Thursday 13 November 2008

Tea with the penguins

There really isn't much to see in Patagonia. As soon as you leave a town you're greeted by hundreds of kilometres of neverending shrubbery. It's a semi-desert at this lattitude and it's only along the coast that you can find anything of interest. Even then you have to drive for hours to find it, but when you do it's stunning.

On the whale trip I met a couple of girls who had decided to hire a car and drive to the penguin colony at Punta Tombo - only two and half hours away - and Gaiman, the 'Welsh' village, rather than pay another 60 quid to be driven there in an uncomfortable minibus with 20 Belgians. So again I was up at 6.30am yesterday morning. I'm supposed to be on holiday!

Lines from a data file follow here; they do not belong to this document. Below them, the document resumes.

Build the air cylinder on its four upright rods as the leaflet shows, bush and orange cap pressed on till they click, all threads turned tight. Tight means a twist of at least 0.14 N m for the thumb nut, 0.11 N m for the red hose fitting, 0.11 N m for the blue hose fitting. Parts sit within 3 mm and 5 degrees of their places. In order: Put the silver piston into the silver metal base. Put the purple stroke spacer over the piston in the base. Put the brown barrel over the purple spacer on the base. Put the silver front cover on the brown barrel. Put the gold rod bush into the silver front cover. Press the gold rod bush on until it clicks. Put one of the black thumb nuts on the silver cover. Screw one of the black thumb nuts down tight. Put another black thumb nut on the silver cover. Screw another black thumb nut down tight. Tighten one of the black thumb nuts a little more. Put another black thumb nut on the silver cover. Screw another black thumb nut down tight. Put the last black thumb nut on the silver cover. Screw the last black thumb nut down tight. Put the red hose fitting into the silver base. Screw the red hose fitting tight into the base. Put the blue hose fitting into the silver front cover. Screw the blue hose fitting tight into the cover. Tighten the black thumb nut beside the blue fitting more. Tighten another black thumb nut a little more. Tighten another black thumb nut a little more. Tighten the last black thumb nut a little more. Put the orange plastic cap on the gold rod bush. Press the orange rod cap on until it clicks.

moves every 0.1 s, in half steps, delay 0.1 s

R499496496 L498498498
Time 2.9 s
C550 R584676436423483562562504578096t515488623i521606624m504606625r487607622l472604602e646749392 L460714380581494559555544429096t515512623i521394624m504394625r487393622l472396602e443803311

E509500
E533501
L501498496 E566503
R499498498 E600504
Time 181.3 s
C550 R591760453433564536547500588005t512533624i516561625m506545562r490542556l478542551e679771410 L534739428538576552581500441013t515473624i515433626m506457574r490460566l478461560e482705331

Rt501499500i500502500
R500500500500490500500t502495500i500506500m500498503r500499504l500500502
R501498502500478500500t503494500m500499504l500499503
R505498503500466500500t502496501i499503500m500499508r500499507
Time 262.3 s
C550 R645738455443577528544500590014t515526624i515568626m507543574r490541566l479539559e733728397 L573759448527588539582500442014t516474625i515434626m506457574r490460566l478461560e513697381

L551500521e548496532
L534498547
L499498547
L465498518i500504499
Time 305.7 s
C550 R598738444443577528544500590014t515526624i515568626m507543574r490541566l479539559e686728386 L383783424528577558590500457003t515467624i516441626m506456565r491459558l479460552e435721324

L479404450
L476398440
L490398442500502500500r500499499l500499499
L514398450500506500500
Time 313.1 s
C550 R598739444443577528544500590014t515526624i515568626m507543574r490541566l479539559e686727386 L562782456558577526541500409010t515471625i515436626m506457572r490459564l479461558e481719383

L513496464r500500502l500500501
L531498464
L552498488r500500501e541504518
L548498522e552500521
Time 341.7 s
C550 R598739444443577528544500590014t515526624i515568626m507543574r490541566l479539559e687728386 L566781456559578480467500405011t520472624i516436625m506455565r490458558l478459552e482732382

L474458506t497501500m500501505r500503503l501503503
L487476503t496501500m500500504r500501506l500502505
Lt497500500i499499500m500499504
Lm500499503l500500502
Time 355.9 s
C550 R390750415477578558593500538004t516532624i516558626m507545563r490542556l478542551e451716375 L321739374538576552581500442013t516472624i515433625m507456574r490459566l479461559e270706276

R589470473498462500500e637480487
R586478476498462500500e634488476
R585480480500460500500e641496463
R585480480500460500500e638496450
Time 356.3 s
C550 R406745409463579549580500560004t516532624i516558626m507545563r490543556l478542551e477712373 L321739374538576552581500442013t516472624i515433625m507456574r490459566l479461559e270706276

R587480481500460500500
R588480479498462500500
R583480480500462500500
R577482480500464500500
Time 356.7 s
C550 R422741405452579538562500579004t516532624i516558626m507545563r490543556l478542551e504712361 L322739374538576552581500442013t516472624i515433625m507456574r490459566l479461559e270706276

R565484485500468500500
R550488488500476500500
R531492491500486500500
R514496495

The penguin colony was worth the drive though. At the moment the tourism down here is sufficiently under-developed that they're relaxed about walking around the colony . There's no ropes or fences - all the rangers ask is that if one wants to cross in front of you, you let it go ahead of you. Which seemed reasonable enough, it is their home after all. It means you can get very close to them - if you were allowed you could pick them up, stroke them, take one home in your bag, whatever. They're very docile and seemed completely unperturbed by our presence.

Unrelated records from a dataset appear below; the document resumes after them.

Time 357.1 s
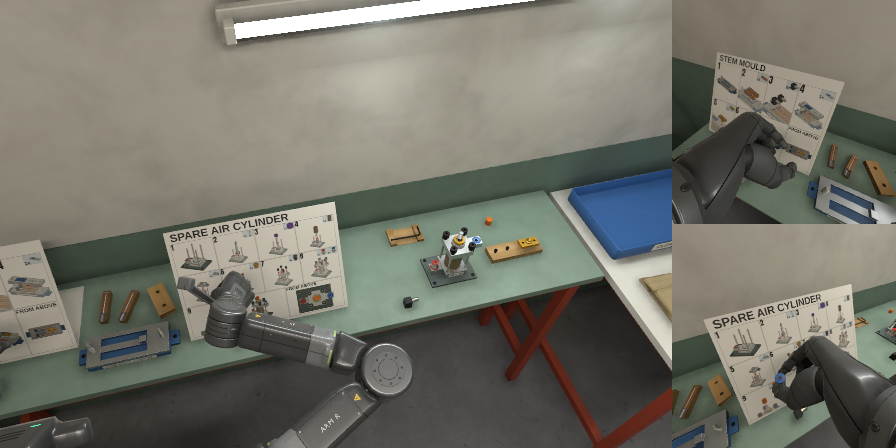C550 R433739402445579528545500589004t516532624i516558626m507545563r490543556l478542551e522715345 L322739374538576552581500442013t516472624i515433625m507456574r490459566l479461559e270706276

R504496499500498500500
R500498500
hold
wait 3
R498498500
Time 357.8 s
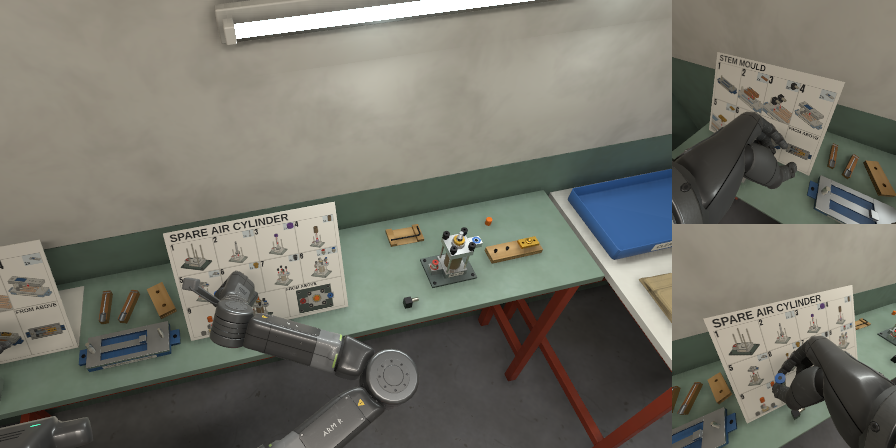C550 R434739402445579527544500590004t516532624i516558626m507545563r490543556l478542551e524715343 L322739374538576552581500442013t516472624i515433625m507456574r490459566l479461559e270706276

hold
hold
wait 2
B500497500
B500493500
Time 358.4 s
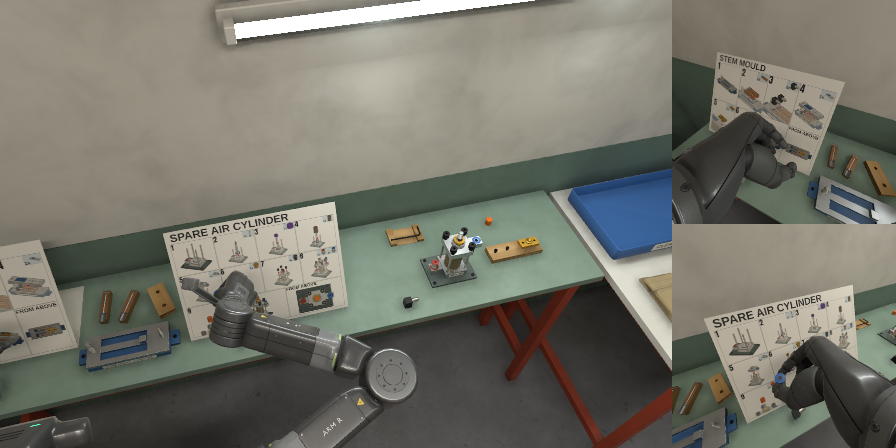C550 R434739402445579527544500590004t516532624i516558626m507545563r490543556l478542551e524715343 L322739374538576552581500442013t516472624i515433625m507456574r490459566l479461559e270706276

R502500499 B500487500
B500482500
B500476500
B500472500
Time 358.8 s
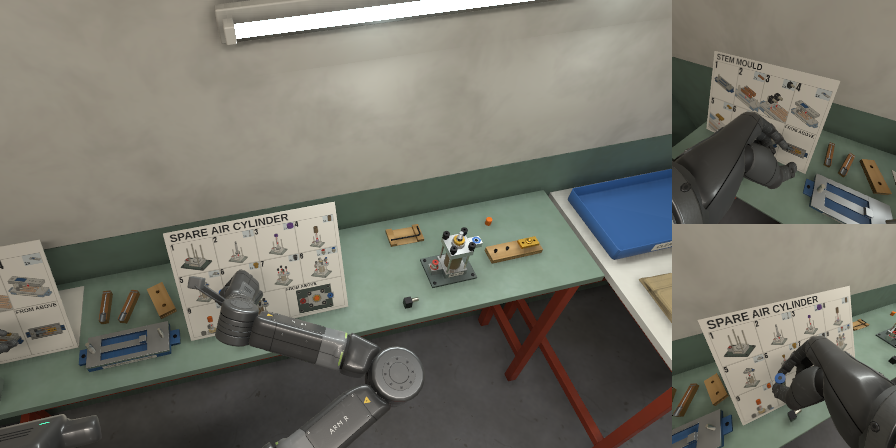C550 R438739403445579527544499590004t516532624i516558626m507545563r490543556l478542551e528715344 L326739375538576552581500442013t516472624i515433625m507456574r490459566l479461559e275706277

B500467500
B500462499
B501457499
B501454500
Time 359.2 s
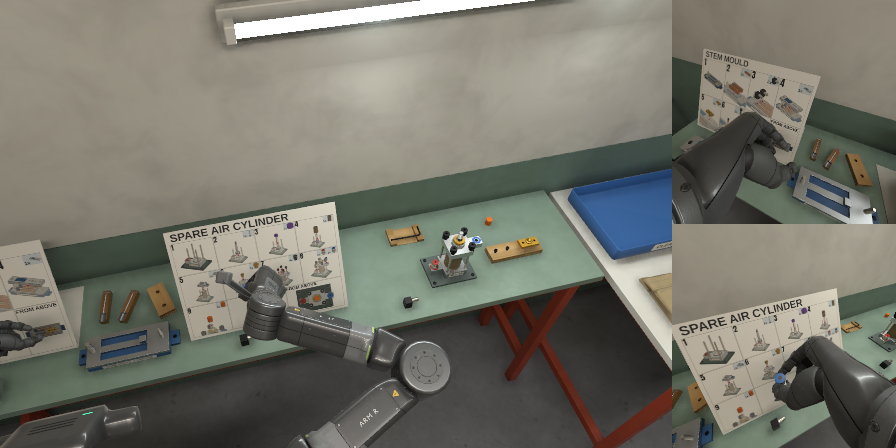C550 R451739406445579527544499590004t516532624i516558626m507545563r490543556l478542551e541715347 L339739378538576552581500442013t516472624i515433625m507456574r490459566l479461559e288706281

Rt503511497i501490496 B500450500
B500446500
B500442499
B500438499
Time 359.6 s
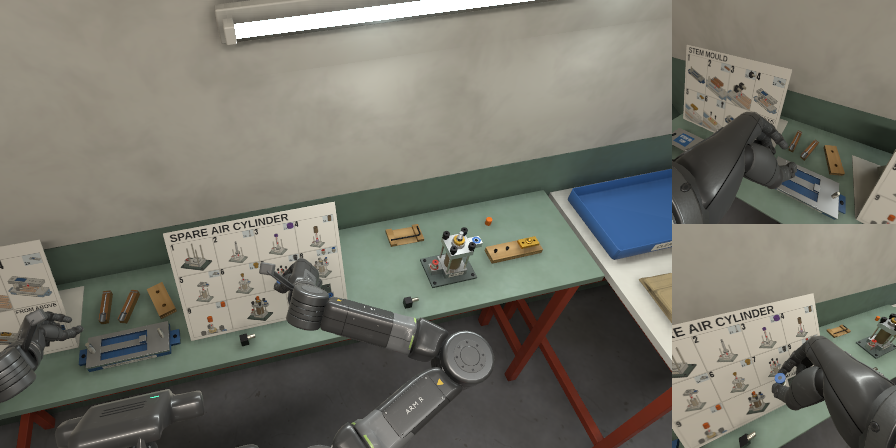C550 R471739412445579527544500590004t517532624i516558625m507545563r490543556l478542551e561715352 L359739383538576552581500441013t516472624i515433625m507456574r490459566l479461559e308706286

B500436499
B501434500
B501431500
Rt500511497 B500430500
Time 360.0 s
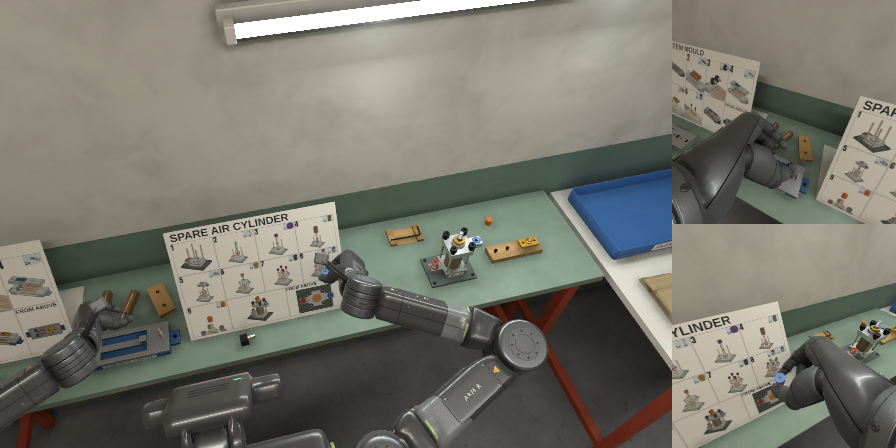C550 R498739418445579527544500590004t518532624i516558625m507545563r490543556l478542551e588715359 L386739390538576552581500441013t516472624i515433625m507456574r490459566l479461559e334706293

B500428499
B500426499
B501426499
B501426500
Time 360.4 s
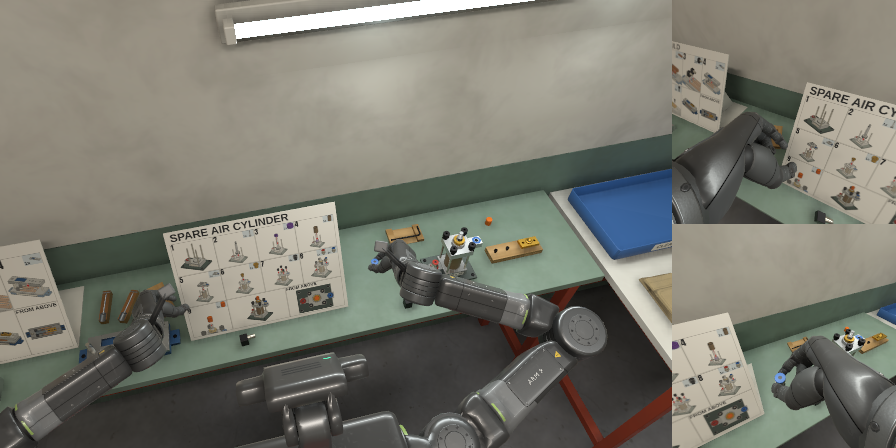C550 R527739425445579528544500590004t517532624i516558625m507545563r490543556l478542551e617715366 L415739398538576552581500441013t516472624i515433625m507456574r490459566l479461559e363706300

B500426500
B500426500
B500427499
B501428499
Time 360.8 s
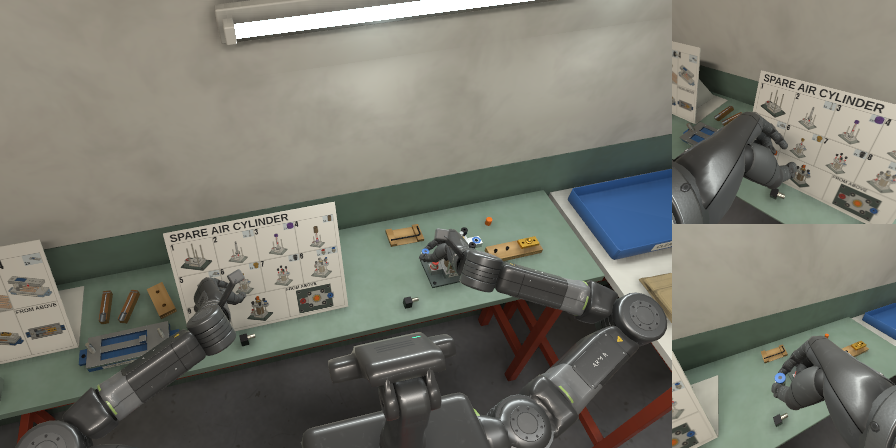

It's quite tricky to get your head round the weather down here. The enormous sky is a beautiful blue and the sun blazes down - you can feel yourself burning very quickly if you haven't got sun cream on. But as soon as the wind picks up it's absolutely perishing. Freezing wind, burning sun, semi-desert, whales, penguins. It's all getting very weird.

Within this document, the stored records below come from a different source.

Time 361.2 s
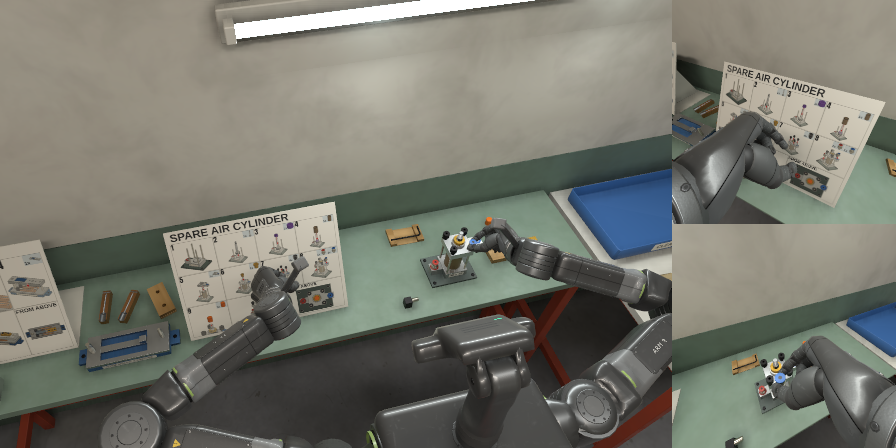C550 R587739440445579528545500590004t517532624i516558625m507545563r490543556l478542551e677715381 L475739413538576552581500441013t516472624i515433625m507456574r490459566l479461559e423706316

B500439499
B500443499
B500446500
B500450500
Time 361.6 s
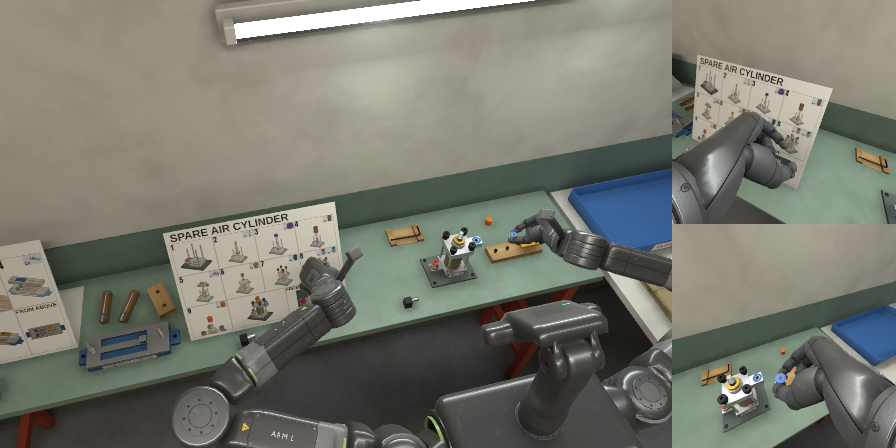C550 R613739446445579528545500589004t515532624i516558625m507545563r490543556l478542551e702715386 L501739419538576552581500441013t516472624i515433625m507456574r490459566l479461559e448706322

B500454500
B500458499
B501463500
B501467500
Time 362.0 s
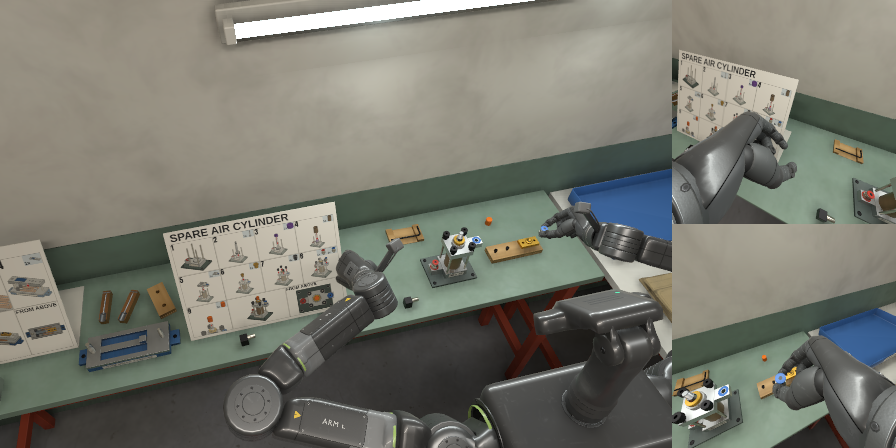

Not as weird as Gaiman, the Patagonian Welsh village though. The place's most famous landmark is the Tea House which the Princess of Wales visited once in the 1990s. It's a genuinely odd place, little old spanish ladies in Welsh costume serve real tea, cakes, scones, jam, bread and butter and sandwiches with the crusts cut off. And all in the middle of Patagonia.

Patagonia is a strange place. It's so alien to anything I've ever seen in Europe, let alone in the UK. Getting around it is a major pain in the arse and the prospect of another 18-hour bus trip to Rio Gallegos looms this evening, but I'm so glad I decided to head down hear rather than straight across to Santiago to Buenos Aires.